NSA To Use Cloud Model For Intelligence Analysis 41
Hugh Pickens writes "Information Week reports that the National Security Agency is taking a cloud computing approach in developing a new collaborative intelligence gathering system that will link disparate intelligence databases geographically distributed in data centers around the country. The system will house streaming data, unstructured text, large files, and other forms of intelligence data, and analysts will be able to add metadata and tags that, among other things, designate how securely information is to be handled and how widely it gets disseminated. For end users, the system will come with search, discovery, collaboration, correlation, and analysis tools. The intelligence agency is using the Hadoop file system, an implementation of Google's MapReduce parallel processing system, to make it easier to 'rapidly reconfigure data' and for Hadoop's ability to scale. The NSA's decision to use cloud computing technologies isn't about cutting costs or seeking innovation for innovation's sake; rather, cloud computing is seen as a way to enable new scenarios and unprecedented scalability. 'The object is to do things that were essentially impossible before,' says Randy Garrett, director of technology for NSA's integrated intelligence program."
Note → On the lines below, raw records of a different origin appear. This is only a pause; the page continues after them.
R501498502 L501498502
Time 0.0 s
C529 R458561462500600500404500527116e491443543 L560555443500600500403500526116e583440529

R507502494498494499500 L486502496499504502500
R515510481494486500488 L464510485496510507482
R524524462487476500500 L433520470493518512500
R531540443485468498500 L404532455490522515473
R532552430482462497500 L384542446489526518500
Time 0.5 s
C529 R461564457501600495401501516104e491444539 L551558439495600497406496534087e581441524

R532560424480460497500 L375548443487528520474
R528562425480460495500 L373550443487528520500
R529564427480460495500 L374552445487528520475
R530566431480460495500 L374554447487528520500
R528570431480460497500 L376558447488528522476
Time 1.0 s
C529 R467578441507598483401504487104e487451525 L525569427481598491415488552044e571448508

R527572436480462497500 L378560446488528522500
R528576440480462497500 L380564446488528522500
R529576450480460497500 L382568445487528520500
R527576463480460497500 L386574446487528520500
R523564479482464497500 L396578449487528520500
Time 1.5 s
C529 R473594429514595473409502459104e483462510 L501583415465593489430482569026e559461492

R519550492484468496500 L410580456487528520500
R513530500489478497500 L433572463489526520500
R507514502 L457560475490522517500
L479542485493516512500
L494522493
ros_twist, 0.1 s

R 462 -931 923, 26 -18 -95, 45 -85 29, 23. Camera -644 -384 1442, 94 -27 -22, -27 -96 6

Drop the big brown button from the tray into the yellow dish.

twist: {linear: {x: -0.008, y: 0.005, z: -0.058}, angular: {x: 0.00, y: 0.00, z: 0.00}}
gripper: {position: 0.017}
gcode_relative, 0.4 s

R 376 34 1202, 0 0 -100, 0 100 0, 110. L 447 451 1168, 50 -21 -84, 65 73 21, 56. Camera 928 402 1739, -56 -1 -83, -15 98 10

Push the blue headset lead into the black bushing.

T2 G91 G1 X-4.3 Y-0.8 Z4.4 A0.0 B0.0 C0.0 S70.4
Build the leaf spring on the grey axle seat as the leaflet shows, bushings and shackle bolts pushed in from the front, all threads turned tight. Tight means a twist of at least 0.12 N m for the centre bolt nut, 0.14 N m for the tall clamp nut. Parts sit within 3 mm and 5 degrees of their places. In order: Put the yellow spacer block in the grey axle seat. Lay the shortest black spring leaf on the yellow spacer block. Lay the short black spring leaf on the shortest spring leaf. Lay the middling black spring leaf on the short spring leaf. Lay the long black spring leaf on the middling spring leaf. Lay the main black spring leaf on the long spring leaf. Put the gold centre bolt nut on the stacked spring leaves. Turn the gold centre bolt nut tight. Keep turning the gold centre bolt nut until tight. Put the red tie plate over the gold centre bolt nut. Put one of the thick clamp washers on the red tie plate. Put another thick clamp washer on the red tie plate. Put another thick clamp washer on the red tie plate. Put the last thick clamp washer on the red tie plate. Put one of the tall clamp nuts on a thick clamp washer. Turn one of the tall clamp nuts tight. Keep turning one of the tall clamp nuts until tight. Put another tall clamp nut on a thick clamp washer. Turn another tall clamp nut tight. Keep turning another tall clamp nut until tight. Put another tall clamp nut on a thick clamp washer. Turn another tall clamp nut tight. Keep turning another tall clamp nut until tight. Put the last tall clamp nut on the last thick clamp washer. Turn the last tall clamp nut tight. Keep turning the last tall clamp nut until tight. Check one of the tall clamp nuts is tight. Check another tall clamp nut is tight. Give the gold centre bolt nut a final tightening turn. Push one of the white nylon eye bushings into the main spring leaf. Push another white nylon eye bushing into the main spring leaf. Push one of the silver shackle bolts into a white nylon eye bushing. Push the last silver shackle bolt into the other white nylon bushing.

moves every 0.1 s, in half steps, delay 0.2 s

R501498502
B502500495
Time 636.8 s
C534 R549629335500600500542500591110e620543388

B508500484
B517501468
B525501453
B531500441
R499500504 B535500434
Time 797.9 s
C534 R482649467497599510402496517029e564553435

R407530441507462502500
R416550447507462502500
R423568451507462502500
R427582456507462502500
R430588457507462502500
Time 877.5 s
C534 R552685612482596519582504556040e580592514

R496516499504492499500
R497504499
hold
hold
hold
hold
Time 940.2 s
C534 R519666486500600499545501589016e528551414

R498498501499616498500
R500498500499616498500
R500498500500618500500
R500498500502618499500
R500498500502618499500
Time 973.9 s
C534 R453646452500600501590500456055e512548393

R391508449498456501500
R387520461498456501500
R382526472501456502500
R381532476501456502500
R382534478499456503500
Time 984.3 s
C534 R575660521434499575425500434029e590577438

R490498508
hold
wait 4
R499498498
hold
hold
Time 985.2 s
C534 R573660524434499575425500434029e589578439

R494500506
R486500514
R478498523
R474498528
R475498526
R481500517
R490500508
The Stasi, revisited . . . (Score:1, Informative)
. . . the Stasi http://en.wikipedia.org/wiki/Stasi [wikipedia.org] , the former East Germany's secret police, ended up collecting so much information on folks, that they couldn't process it all.
From the Wikipedia article: "When informants were included, the Stasi had one spy per 66 citizens of East Germany.[8] When part-time informer adults were included, the figures reach approximately one spy per 6.5 citizens."
Yo.
I guess the NSA thinks that they can do better than the Stasi with brute force computing power.